O tapa estalou sonoramente no rosto da moça, mas Walburga não alterou em nada a própria postura. A marca dos dedos tingiu-se de vermelho na face de Andrômeda e lágrimas de humilhação amontoarem-se com as outras que já enchiam seus olhos, prestes a explodir. Sirius desejou ter o poder de acabar com tudo aquilo em um instante, mas estava aprisionado na poltrona, acorrentado pelo angústia. Os anos passariam e ele nunca se perdoaria por não ter agido naquele momento.
- Como se atreve a ser tão egoísta? Não percebe que a sua imprudência custará o bom casamento de suas irmãs?
- Não seja inescrupulosa! Tentar virar o jogo colocando as minhas irmãs contra mim? – A expressão de Andrômeda era de profundo tormento, as pupilas movendo-se em agonia. - Me atrevo porque sei que não mereço ter uma vida miserável como a sua, titia. De que o seu sangue puro serviu se ninguém sequer se importa com a sua existência?
Iriam lembrar-se para sempre daquele instante como o estopim.
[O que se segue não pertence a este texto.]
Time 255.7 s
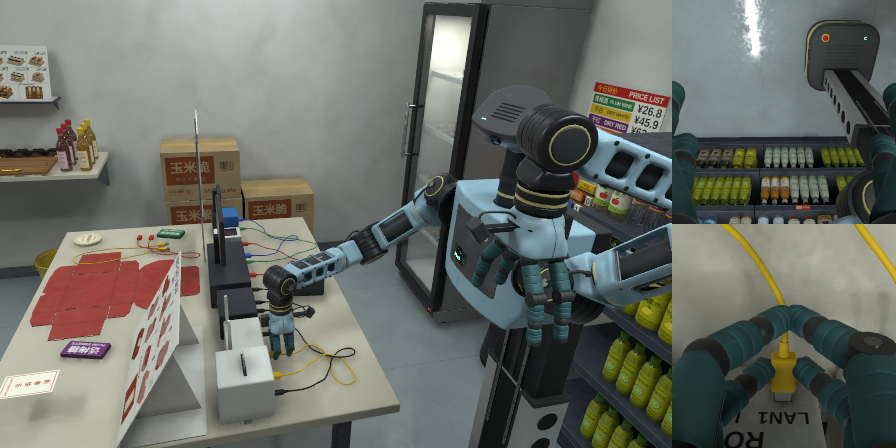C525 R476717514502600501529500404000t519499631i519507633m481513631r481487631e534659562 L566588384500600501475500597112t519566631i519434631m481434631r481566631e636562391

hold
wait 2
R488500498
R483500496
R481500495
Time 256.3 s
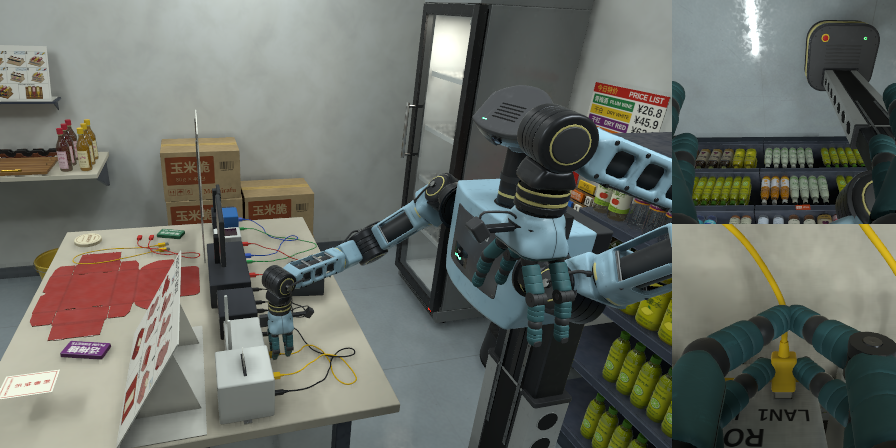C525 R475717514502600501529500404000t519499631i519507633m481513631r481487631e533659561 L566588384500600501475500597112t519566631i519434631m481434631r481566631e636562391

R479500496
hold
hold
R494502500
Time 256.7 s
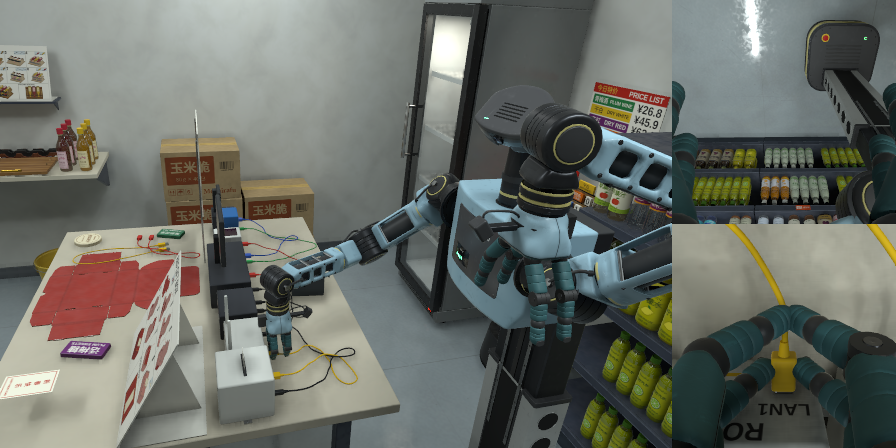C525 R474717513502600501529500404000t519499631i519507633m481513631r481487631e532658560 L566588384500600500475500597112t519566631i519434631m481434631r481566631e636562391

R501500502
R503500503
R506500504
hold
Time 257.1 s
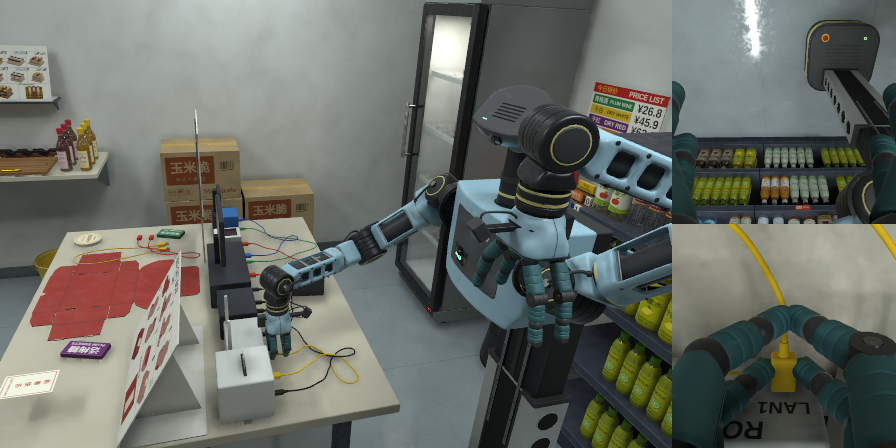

Cygnus levantou-se de um pulo e Andy fez o mesmo, por reflexo. Merda, merda, merda! Os largos dedos do homem enredaram os finos cabelos da filha, puxando-a com brutalidade pelo cômodo e largando-a com força contra o chão, próximo a porta. As lágrimas corriam livremente pelo rosto da moça e os soluços começarem a escapar-lhe. Ela se encolheu contra a parede. Todos os outros engoliam em seco. A varinha do homem estava estendida, inequivocamente apontada para ela. A boca dele preparou-se para lançar um feitiço. Se algum deles sequer se movesse, a tentativa poderia sair pela culatra. Seu tio estava completamente fora de si. Há muito abandonara a figura do pai de família respeitável. Diante dos olhos de todos, Cygnus Black se transformara em uma besta.
- Ela está desarmada, Cygnus. – Órion finalmente interveio, quebrando a atmosfera com um tom de voz pacificador, entremeado pela tensão.
Os segundos pareciam milênios. Seu tio soltou a varinha sobre o aparador, respirando ofegante. A ira derramava-se por seu olhos. Sirius buscou a prima e viu o medo estampado na figura dela. O homem arregaçou as mangas num minuto, correndo em seguida os dedos pelo quadril. Abriu e puxou o cinto de couro escuro, enlaçando-o na própria mão.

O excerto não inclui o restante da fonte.